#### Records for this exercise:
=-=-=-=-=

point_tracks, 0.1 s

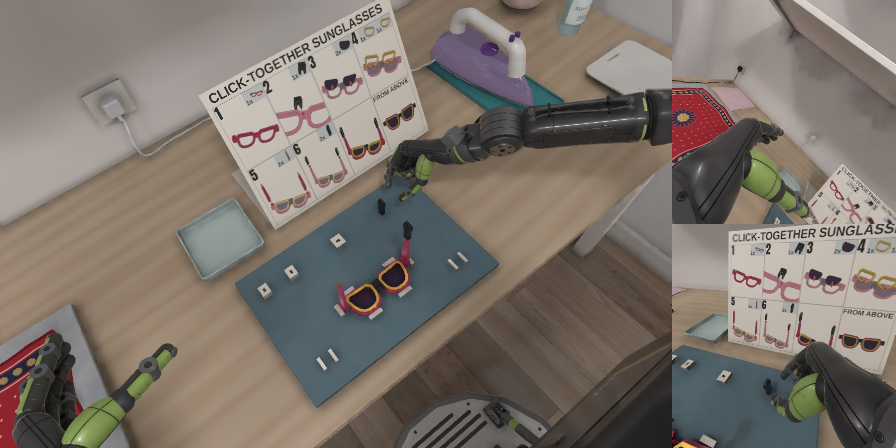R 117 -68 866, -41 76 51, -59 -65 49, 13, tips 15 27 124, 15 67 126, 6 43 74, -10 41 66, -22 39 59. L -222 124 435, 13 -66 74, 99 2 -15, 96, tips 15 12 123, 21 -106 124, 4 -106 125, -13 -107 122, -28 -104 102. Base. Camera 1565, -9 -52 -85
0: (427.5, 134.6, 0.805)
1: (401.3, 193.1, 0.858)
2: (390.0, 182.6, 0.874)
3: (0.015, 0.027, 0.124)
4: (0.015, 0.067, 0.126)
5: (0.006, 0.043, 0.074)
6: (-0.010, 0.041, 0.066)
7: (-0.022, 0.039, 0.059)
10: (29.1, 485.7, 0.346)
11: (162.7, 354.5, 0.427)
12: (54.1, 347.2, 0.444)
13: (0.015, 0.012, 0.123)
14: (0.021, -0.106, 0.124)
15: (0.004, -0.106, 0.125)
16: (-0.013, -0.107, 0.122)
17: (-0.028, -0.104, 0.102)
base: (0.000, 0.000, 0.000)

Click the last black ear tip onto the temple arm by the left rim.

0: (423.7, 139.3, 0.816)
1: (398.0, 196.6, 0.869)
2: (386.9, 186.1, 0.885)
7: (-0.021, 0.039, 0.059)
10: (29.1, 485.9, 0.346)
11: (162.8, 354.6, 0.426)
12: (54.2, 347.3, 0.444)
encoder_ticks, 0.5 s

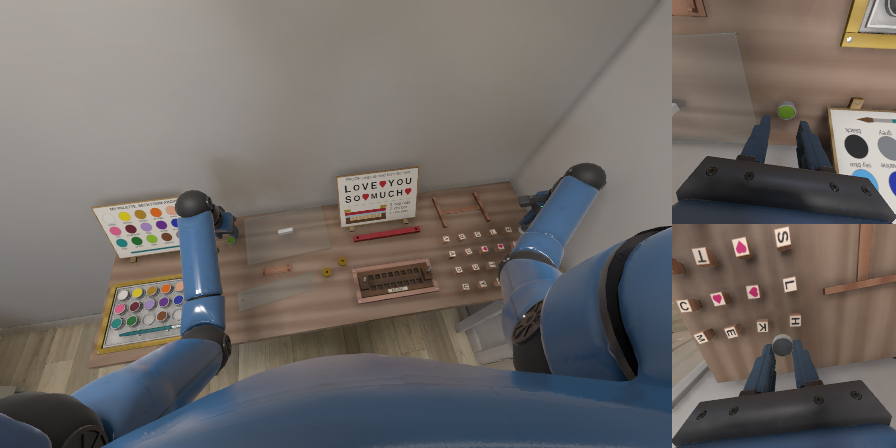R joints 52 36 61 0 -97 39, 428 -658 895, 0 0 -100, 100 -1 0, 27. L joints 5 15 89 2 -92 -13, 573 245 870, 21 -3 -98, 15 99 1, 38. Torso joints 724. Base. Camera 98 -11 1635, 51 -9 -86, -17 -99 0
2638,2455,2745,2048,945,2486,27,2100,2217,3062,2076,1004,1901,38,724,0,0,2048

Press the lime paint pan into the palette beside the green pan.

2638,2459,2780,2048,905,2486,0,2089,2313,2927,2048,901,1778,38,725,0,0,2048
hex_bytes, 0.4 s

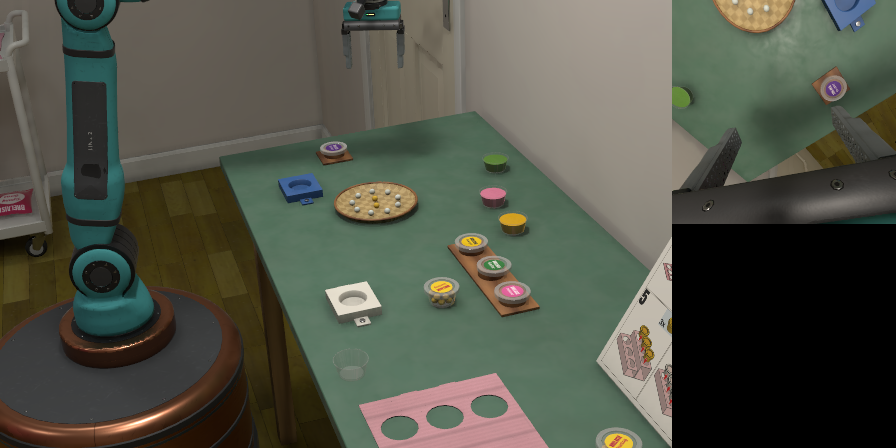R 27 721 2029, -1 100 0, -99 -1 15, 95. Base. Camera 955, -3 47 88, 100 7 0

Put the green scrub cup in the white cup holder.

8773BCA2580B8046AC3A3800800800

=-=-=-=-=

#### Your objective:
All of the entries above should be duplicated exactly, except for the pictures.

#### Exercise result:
point_tracks, 0.1 s

R 117 -68 866, -41 76 51, -59 -65 49, 13, tips 15 27 124, 15 67 126, 6 43 74, -10 41 66, -22 39 59. L -222 124 435, 13 -66 74, 99 2 -15, 96, tips 15 12 123, 21 -106 124, 4 -106 125, -13 -107 122, -28 -104 102. Base. Camera 1565, -9 -52 -85
0: (427.5, 134.6, 0.805)
1: (401.3, 193.1, 0.858)
2: (390.0, 182.6, 0.874)
3: (0.015, 0.027, 0.124)
4: (0.015, 0.067, 0.126)
5: (0.006, 0.043, 0.074)
6: (-0.010, 0.041, 0.066)
7: (-0.022, 0.039, 0.059)
10: (29.1, 485.7, 0.346)
11: (162.7, 354.5, 0.427)
12: (54.1, 347.2, 0.444)
13: (0.015, 0.012, 0.123)
14: (0.021, -0.106, 0.124)
15: (0.004, -0.106, 0.125)
16: (-0.013, -0.107, 0.122)
17: (-0.028, -0.104, 0.102)
base: (0.000, 0.000, 0.000)

Click the last black ear tip onto the temple arm by the left rim.

0: (423.7, 139.3, 0.816)
1: (398.0, 196.6, 0.869)
2: (386.9, 186.1, 0.885)
7: (-0.021, 0.039, 0.059)
10: (29.1, 485.9, 0.346)
11: (162.8, 354.6, 0.426)
12: (54.2, 347.3, 0.444)
encoder_ticks, 0.5 s

R joints 52 36 61 0 -97 39, 428 -658 895, 0 0 -100, 100 -1 0, 27. L joints 5 15 89 2 -92 -13, 573 245 870, 21 -3 -98, 15 99 1, 38. Torso joints 724. Base. Camera 98 -11 1635, 51 -9 -86, -17 -99 0
2638,2455,2745,2048,945,2486,27,2100,2217,3062,2076,1004,1901,38,724,0,0,2048

Press the lime paint pan into the palette beside the green pan.

2638,2459,2780,2048,905,2486,0,2089,2313,2927,2048,901,1778,38,725,0,0,2048
hex_bytes, 0.4 s

R 27 721 2029, -1 100 0, -99 -1 15, 95. Base. Camera 955, -3 47 88, 100 7 0

Put the green scrub cup in the white cup holder.

8773BCA2580B8046AC3A3800800800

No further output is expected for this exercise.